Looking sad and sombre,
He tested both my ears
And said, “The diagnosis
Confirms my deepest fears.”
I went to see the doctor
And told him I was sick.
He said, “You know I warned you
About the dangerous click.
It’s foreign and subversive,
Poisonous, impure.
How can we be healthy
If we are not secure?”
I went to see the doctor.
“I cannot understand
Why the poignant music
Is on a sudden banned.”
Looking sad and sombre
He tested both my ears.
“You’d better learn to sing
‘The March of Volunteers’.”
“Xi is constrained by the context that he inherited,” said Yuen Yuen Ang, a professor of political economy at Johns Hopkins University.

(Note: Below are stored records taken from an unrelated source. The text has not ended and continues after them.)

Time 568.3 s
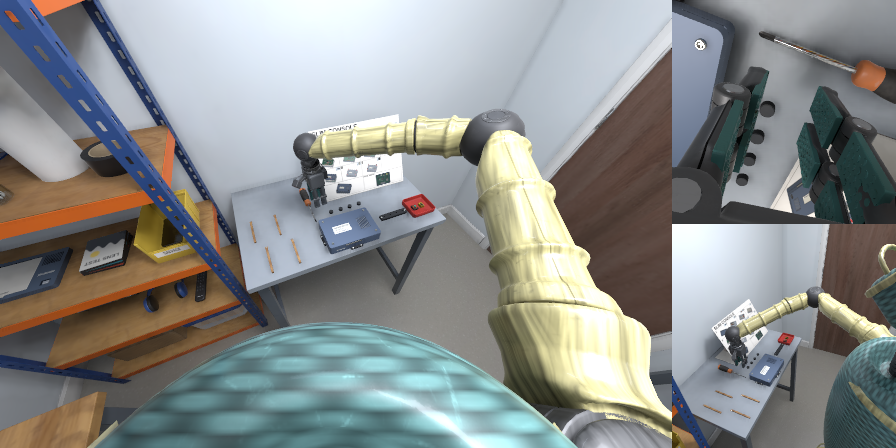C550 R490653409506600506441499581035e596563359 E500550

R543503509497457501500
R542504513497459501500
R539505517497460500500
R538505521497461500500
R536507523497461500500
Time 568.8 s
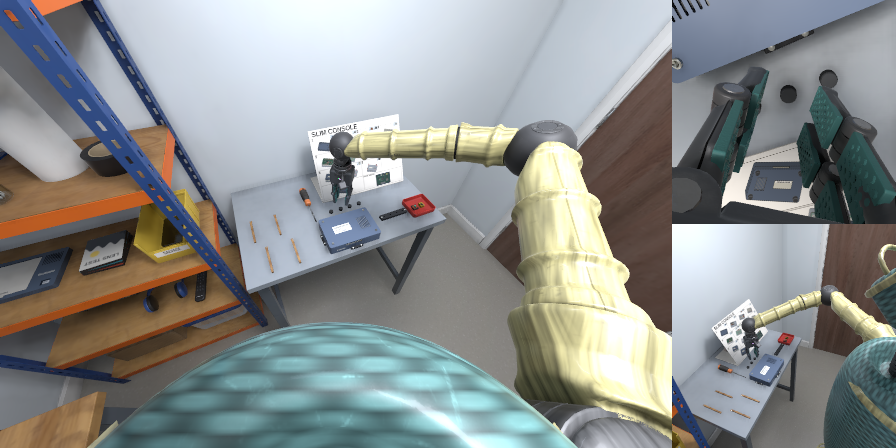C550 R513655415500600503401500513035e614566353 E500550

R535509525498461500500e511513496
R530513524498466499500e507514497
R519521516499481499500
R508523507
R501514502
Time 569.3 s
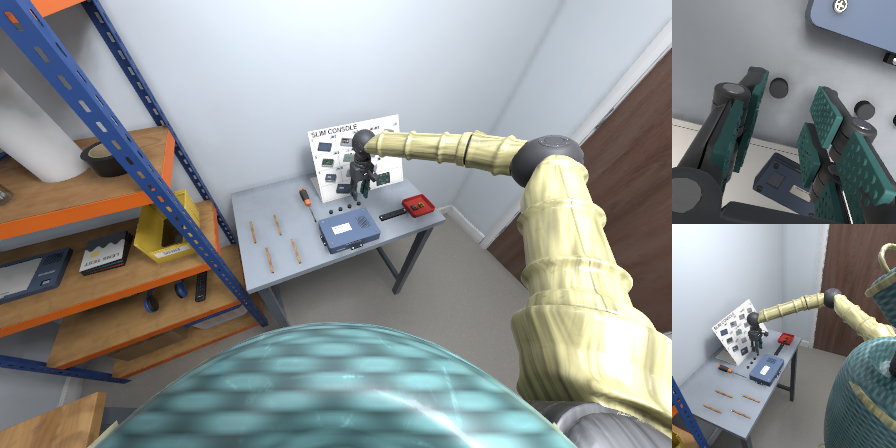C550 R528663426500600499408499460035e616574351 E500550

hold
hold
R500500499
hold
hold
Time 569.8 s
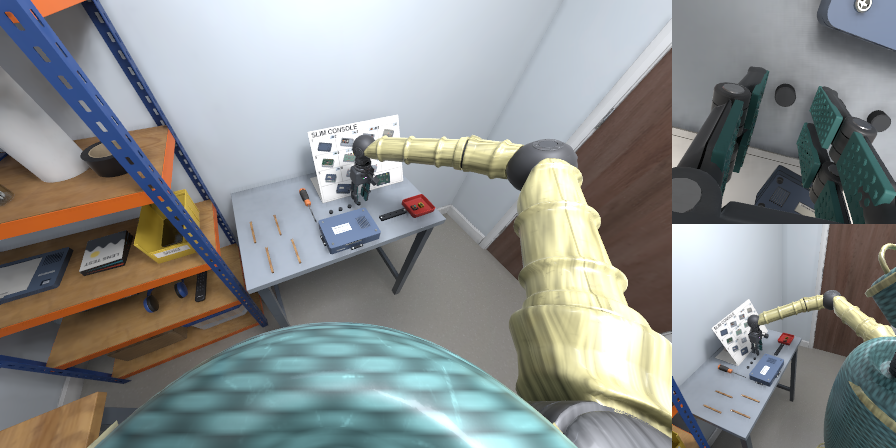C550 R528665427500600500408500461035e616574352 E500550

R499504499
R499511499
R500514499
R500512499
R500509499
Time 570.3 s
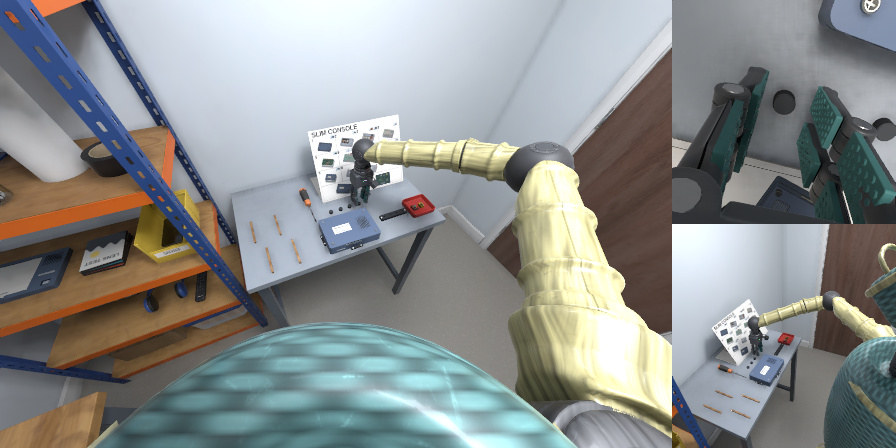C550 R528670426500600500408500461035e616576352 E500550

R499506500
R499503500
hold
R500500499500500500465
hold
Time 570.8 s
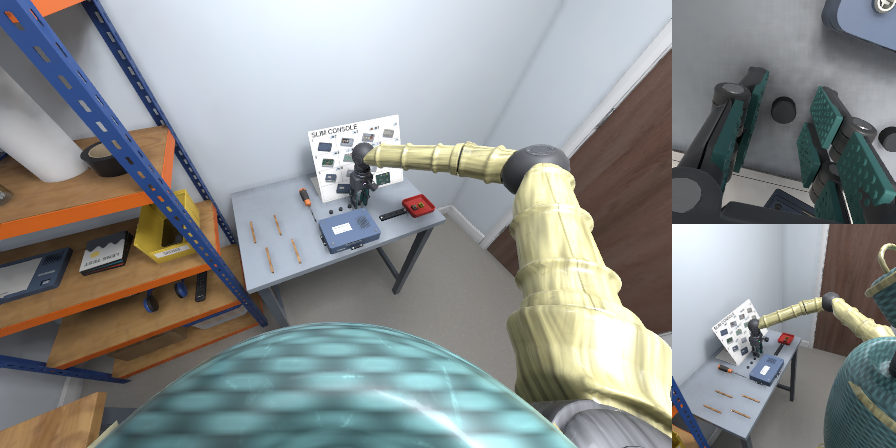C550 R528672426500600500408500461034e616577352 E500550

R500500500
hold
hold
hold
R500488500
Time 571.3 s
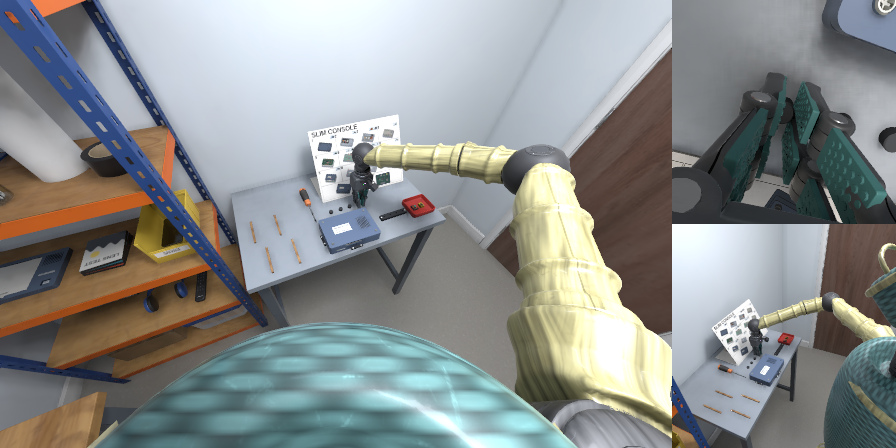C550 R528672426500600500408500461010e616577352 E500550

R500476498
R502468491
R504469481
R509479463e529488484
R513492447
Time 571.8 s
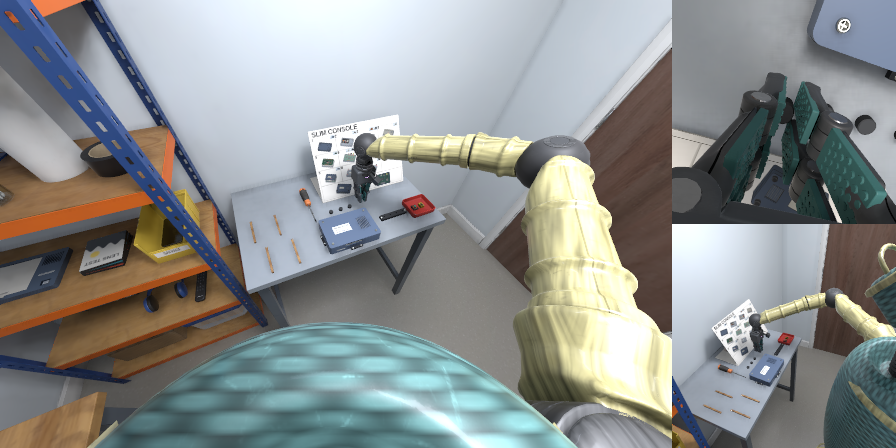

“Inherited”? Xi has been in power for nearly a dozen years – but it is only now that it is his predecessor’s fault?
Hmmm….
“Xi has been in power for nearly a dozen years – but it is only now that it is his predecessor’s fault?”
The finger ALWAYS points somewhere else. Like the scientifically-proven superior zero COVID BS, just you watch – General-Secretary He-Who-Has-Thought-of-Everything will have somebody else thrown under a bus for cocking up the implementation of His policies of perfection.
the last line… brilliant
I am pretty sure that all “master strategists” are sadomasochists. Actually, it just dawned on me that the two are an anagram.
The fun thing about right-now Taiwan are the divisions the newly installed leader is causing/revealing in his province. There seem to be a heck of a lot of unhappy campers. Could civil unrest follow?